[ARVADOS] updated: a6c79a723f05e11c3b40d459e902eeca894c27b8

git at public.curoverse.com git at public.curoverse.com
Wed May 14 01:16:06 EDT 2014 

Summary of changes:
 services/keep/src/keep/handler_test.go |  6 +--
 services/keep/src/keep/keep.go         | 75 +++++++++++++++++++++++-----------
 2 files changed, 55 insertions(+), 26 deletions(-)

       via  a6c79a723f05e11c3b40d459e902eeca894c27b8 (commit)
      from  b08f16445f02a02ea9246094657e93b354999b38 (commit)

Those revisions listed above that are new to this repository have
not appeared on any other notification email; so we list those
revisions in full, below.


commit a6c79a723f05e11c3b40d459e902eeca894c27b8
Author: Tim Pierce <twp at curoverse.com>
Date:   Wed May 14 01:15:38 2014 -0400

    2328: code review comments.

diff --git a/services/keep/src/keep/handler_test.go b/services/keep/src/keep/handler_test.go
index a2929c5..8e7bfea 100644
--- a/services/keep/src/keep/handler_test.go
+++ b/services/keep/src/keep/handler_test.go
@@ -48,7 +48,7 @@ func TestGetHandler(t *testing.T) {
 	}
 
 	// Set up a REST router for testing the handlers.
-	rest := NewRESTRouter()
+	rest := MakeRESTRouter()
 
 	// Create locators for testing.
 	// Turn on permission settings so we can generate signed locators.
@@ -142,7 +142,7 @@ func TestPutHandler(t *testing.T) {
 	defer func() { KeepVM.Quit() }()
 
 	// Set up a REST router for testing the handlers.
-	rest := NewRESTRouter()
+	rest := MakeRESTRouter()
 
 	// --------------
 	// No server key.
@@ -239,7 +239,7 @@ func TestIndexHandler(t *testing.T) {
 	vols[1].Put(TEST_HASH_2+".meta", []byte("metadata"))
 
 	// Set up a REST router for testing the handlers.
-	rest := NewRESTRouter()
+	rest := MakeRESTRouter()
 
 	data_manager_token = "DATA MANAGER TOKEN"
 
diff --git a/services/keep/src/keep/keep.go b/services/keep/src/keep/keep.go
index 11e8ee1..61072b8 100644
--- a/services/keep/src/keep/keep.go
+++ b/services/keep/src/keep/keep.go
@@ -87,6 +87,11 @@ func (e *KeepError) Error() string {
 // data exceeds BLOCKSIZE bytes.
 var ReadErrorTooLong = errors.New("Too long")
 
+// TODO(twp): continue moving as much code as possible out of main
+// so it can be effectively tested. Esp. handling and postprocessing
+// of command line flags (identifying Keep volumes and initializing
+// permission arguments).
+
 func main() {
 	// Parse command-line flags:
 	//
@@ -211,8 +216,16 @@ func main() {
 
 	// If --enforce-permissions is true, we must have a permission key
 	// to continue.
-	if enforce_permissions && PermissionSecret == nil {
-		log.Fatal("--enforce-permissions requires a permission key")
+	if PermissionSecret == nil {
+		if enforce_permissions {
+			log.Fatal("--enforce-permissions requires a permission key")
+		} else {
+			log.Warning("Running without a PermissionSecret.

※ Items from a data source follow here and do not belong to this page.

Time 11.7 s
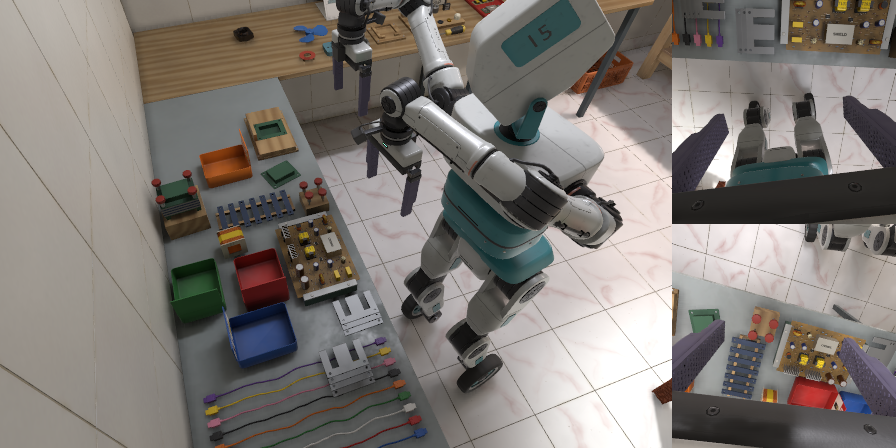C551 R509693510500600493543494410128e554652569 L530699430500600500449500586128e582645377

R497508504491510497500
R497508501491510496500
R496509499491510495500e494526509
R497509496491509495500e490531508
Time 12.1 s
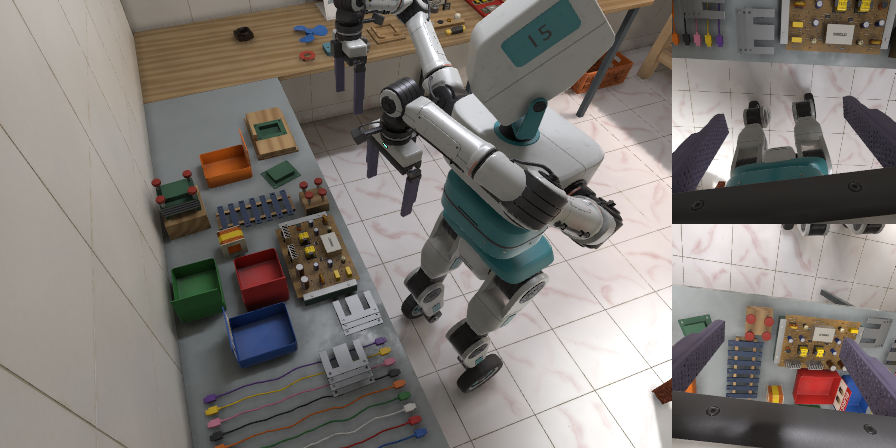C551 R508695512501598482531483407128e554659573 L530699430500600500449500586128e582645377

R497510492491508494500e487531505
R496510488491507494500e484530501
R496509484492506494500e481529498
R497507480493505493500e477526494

Block locators " +
+				"returned by this server will not be signed, and will be rejected " +
+				"by a server that enforces permissions.")
+			log.Warning("To fix this, run Keep with --permission-key-file=<path> " +
+				"to define the location of a file containing the permission key.")
+		}
 	}
 
 	// Start a round-robin VolumeManager with the volumes we have found.
@@ -220,17 +233,17 @@ func main() {
 
 	// Tell the built-in HTTP server to direct all requests to the REST
 	// router.
-	http.Handle("/", NewRESTRouter())
+	http.Handle("/", MakeRESTRouter())
 
 	// Start listening for requests.
 	http.ListenAndServe(listen, nil)
 }
 
-// NewRESTRouter
+// MakeRESTRouter
 //     Returns a mux.Router that passes GET and PUT requests to the
 //     appropriate handlers.
 //
-func NewRESTRouter() *mux.Router {
+func MakeRESTRouter() *mux.Router {
 	rest := mux.NewRouter()
 	rest.HandleFunc(
 		`/{hash:[0-9a-f]{32}}`, GetBlockHandler).Methods("GET", "HEAD")
@@ -238,6 +251,19 @@ func NewRESTRouter() *mux.Router {
 		`/{hash:[0-9a-f]{32}}+A{signature:[0-9a-f]+}@{timestamp:[0-9a-f]+}`,
 		GetBlockHandler).Methods("GET", "HEAD")
 	rest.HandleFunc(`/{hash:[0-9a-f]{32}}`, PutBlockHandler).Methods("PUT")
+
+	// For IndexHandler we support:
+	//   /index           - returns all locators
+	//   /index/{prefix}  - returns all locators that begin with {prefix}
+	//      {prefix} is a string of hexadecimal digits between 0 and 32 digits.
+	//      If {prefix} is the empty string, return an index of all locators
+	//      (so /index and /index/ behave identically)
+	//      A client may supply a full 32-digit locator string, in which
+	//      case the server will return an index with either zero or one
+	//      entries. This usage allows a client to check whether a block is
+	//      present, and its size and upload time, without retrieving the
+	//      entire block.
+	//
 	rest.HandleFunc(`/index`, IndexHandler).Methods("GET", "HEAD")
 	rest.HandleFunc(
 		`/index/{prefix:[0-9a-f]{0,32}}`, IndexHandler).Methods("GET", "HEAD")
@@ -276,7 +302,7 @@ func FindKeepVolumes() []string {
 	return vols
 }
 
-func GetBlockHandler(w http.ResponseWriter, req *http.Request) {
+func GetBlockHandler(resp http.ResponseWriter, req *http.Request) {
 	hash := mux.Vars(req)["hash"]
 	signature := mux.Vars(req)["signature"]
 	timestamp := mux.Vars(req)["timestamp"]
@@ -285,15 +311,15 @@ func GetBlockHandler(w http.ResponseWriter, req *http.Request) {
 	// request's permission signature.
 	if enforce_permissions {
 		if signature == "" || timestamp == "" {
-			http.Error(w, PermissionError.Error(), PermissionError.HTTPCode)
+			http.Error(resp, PermissionError.Error(), PermissionError.HTTPCode)
 			return
 		} else if IsExpired(timestamp) {
-			http.Error(w, ExpiredError.Error(), ExpiredError.HTTPCode)
+			http.Error(resp, ExpiredError.Error(), ExpiredError.HTTPCode)
 			return
 		} else {
 			validsig := MakePermSignature(hash, GetApiToken(req), timestamp)
 			if signature != validsig {
-				http.Error(w, PermissionError.Error(), PermissionError.HTTPCode)
+				http.Error(resp, PermissionError.Error(), PermissionError.HTTPCode)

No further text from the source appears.